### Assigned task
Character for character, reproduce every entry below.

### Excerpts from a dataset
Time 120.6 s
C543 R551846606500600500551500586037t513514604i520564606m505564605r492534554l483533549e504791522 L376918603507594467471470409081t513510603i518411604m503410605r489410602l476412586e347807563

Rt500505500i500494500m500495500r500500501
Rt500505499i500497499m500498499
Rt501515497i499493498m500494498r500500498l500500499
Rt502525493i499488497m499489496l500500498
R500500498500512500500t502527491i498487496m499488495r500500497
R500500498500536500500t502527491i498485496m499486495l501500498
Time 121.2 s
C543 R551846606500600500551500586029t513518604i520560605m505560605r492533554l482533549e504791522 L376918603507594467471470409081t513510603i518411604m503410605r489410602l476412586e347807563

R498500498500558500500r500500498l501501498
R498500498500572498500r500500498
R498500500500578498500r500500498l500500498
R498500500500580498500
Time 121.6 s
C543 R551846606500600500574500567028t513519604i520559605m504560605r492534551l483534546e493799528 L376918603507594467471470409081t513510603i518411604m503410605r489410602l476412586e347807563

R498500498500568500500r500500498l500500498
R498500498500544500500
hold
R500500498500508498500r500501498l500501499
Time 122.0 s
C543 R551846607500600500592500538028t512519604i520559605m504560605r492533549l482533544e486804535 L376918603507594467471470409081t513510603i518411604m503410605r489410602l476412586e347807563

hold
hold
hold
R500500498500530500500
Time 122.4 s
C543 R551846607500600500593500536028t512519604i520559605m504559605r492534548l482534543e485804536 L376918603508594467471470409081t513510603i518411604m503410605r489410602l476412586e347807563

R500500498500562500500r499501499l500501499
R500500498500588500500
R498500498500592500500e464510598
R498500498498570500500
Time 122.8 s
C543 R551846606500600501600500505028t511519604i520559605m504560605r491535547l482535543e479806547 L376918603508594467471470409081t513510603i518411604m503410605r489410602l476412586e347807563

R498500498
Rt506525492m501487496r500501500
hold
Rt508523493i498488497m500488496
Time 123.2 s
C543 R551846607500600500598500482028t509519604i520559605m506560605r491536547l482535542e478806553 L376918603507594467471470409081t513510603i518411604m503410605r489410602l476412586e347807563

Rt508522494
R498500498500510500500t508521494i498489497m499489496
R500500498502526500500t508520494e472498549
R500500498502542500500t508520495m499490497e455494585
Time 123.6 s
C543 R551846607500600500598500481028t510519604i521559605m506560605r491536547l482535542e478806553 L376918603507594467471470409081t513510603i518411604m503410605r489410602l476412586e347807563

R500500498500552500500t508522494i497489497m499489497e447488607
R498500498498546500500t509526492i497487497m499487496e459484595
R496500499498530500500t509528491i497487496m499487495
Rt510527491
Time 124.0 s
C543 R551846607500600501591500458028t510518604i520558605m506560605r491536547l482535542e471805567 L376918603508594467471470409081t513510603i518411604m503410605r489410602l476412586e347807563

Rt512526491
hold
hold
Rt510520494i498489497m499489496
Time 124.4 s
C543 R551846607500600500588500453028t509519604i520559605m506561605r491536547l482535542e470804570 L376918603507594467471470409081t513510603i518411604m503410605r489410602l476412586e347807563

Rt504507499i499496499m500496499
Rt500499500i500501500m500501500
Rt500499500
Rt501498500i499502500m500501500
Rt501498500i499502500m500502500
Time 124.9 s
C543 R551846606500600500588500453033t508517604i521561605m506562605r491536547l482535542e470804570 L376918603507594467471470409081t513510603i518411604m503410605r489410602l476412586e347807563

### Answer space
Time 120.6 s
C543 R551846606500600500551500586037t513514604i520564606m505564605r492534554l483533549e504791522 L376918603507594467471470409081t513510603i518411604m503410605r489410602l476412586e347807563

Rt500505500i500494500m500495500r500500501
Rt500505499i500497499m500498499
Rt501515497i499493498m500494498r500500498l500500499
Rt502525493i499488497m499489496l500500498
R500500498500512500500t502527491i498487496m499488495r500500497
R500500498500536500500t502527491i498485496m499486495l501500498
Time 121.2 s
C543 R551846606500600500551500586029t513518604i520560605m505560605r492533554l482533549e504791522 L376918603507594467471470409081t513510603i518411604m503410605r489410602l476412586e347807563

R498500498500558500500r500500498l501501498
R498500498500572498500r500500498
R498500500500578498500r500500498l500500498
R498500500500580498500
Time 121.6 s
C543 R551846606500600500574500567028t513519604i520559605m504560605r492534551l483534546e493799528 L376918603507594467471470409081t513510603i518411604m503410605r489410602l476412586e347807563

R498500498500568500500r500500498l500500498
R498500498500544500500
hold
R500500498500508498500r500501498l500501499
Time 122.0 s
C543 R551846607500600500592500538028t512519604i520559605m504560605r492533549l482533544e486804535 L376918603507594467471470409081t513510603i518411604m503410605r489410602l476412586e347807563

hold
hold
hold
R500500498500530500500
Time 122.4 s
C543 R551846607500600500593500536028t512519604i520559605m504559605r492534548l482534543e485804536 L376918603508594467471470409081t513510603i518411604m503410605r489410602l476412586e347807563

R500500498500562500500r499501499l500501499
R500500498500588500500
R498500498500592500500e464510598
R498500498498570500500
Time 122.8 s
C543 R551846606500600501600500505028t511519604i520559605m504560605r491535547l482535543e479806547 L376918603508594467471470409081t513510603i518411604m503410605r489410602l476412586e347807563

R498500498
Rt506525492m501487496r500501500
hold
Rt508523493i498488497m500488496
Time 123.2 s
C543 R551846607500600500598500482028t509519604i520559605m506560605r491536547l482535542e478806553 L376918603507594467471470409081t513510603i518411604m503410605r489410602l476412586e347807563

Rt508522494
R498500498500510500500t508521494i498489497m499489496
R500500498502526500500t508520494e472498549
R500500498502542500500t508520495m499490497e455494585
Time 123.6 s
C543 R551846607500600500598500481028t510519604i521559605m506560605r491536547l482535542e478806553 L376918603507594467471470409081t513510603i518411604m503410605r489410602l476412586e347807563

R500500498500552500500t508522494i497489497m499489497e447488607
R498500498498546500500t509526492i497487497m499487496e459484595
R496500499498530500500t509528491i497487496m499487495
Rt510527491
Time 124.0 s
C543 R551846607500600501591500458028t510518604i520558605m506560605r491536547l482535542e471805567 L376918603508594467471470409081t513510603i518411604m503410605r489410602l476412586e347807563

Rt512526491
hold
hold
Rt510520494i498489497m499489496
Time 124.4 s
C543 R551846607500600500588500453028t509519604i520559605m506561605r491536547l482535542e470804570 L376918603507594467471470409081t513510603i518411604m503410605r489410602l476412586e347807563

Rt504507499i499496499m500496499
Rt500499500i500501500m500501500
Rt500499500
Rt501498500i499502500m500501500
Rt501498500i499502500m500502500
Time 124.9 s
C543 R551846606500600500588500453033t508517604i521561605m506562605r491536547l482535542e470804570 L376918603507594467471470409081t513510603i518411604m503410605r489410602l476412586e347807563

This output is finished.